OC in the setting of fertility preservation may be preferable in many circumstances. Women may be single and have unanticipated relationship changes or ethical reservations about cryopreserving embryos. In the field of ART, circumstances include the following: oocytes may need to be cryopreserved in the setting of failed surgical sperm extraction, unavailability of a male partner, or ovarian hyperstimulation syndrome. OC gives women the freedom and flexibility to utilize their oocytes regardless of future relationship status. A previous study on decisional modeling and cost-effectiveness found that OC prior to age 38 might reduce the cost of a live birth from $55,060 to $39,946 [30]. As more women return to utilize their cryopreserved oocytes, aggregation of long-term data may help to better characterize the outcomes and effectiveness of this practice.

Limitations of our study are the retrospective nature and small number of patients. Findings such as low miscarriage rates in the FOET group are likely due a small sample size rather than differences in OC and embryo cryopreservation. Our average oocyte survival rate was lower than what is reported in the literature [4] likely due to the fact that we captured OC cycles over the span of 10 years, during which our clinic transitioned from slow-freeze to vitrification cryopreservation protocols. Additionally, there were differences in the FOET and FET groups, most notably the distribution of age and proportion of cleavage and blastocyst stage transfers. We controlled for these factors as confounders with statistical modeling, but an age-matched cohort study or randomized controlled trial would serve as better models for verifying outcomes. We did, however, perform a subanalysis on cleavage stage transfers, which showed similar outcomes when using the multivariable model. We acknowledge that there are differences in outcomes between slow-freeze and vitrification, with regard to thaw survival and pregnancy outcomes [31]. In our study, there was no difference in proportion of cryopreservation methods between the FOET and FET groups, and we used this covariate to control for differences in our multivariate statistical model. Lastly, OC is typically done in women who have unproven fertility; thus, larger studies may show that elective OC may have better outcomes than patients undergoing embryo cryopreservation for infertility.

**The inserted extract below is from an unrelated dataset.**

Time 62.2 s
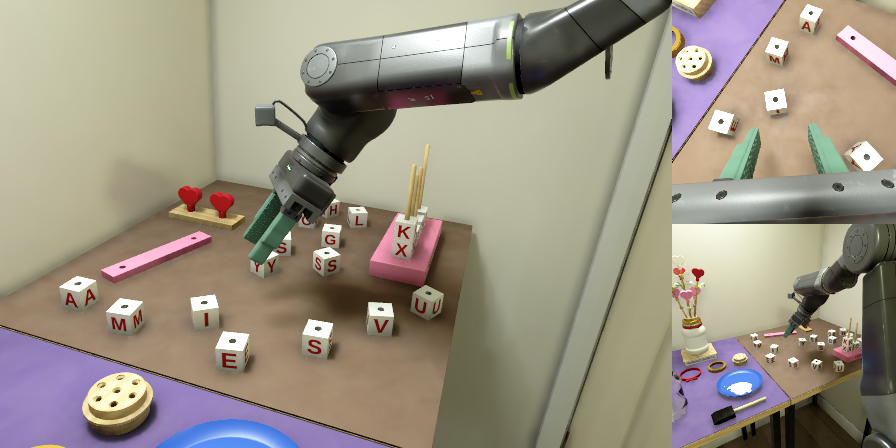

To our knowledge, this is the first study to directly compare pregnancy and perinatal outcomes of elective autologous OC with autologous embryo cryopreservation. Our study encompasses a wide range of ages of patients, and includes outcomes in older women, which have largely been excluded from previous studies in the existing literature. While our numbers are small, we believe that our study provides valuable information since there are limited data on outcomes of women who have undergone elective OC, likely due to the lag time for women coming back to utilize their oocytes. Further studies are needed, with larger cohorts focusing solely on vitrified oocyte and embryo outcomes in order to make definitive conclusions about the efficacy and outcomes of OC vs embryo cryopreservation.

Conclusions

Based on our findings, there were no significant differences in clinical pregnancy rates, live birth rates, or perinatal outcomes between OC as compared to embryo cryopreservation. This option allows women to maintain their sense of reproductive autonomy and optimize their options for future family building.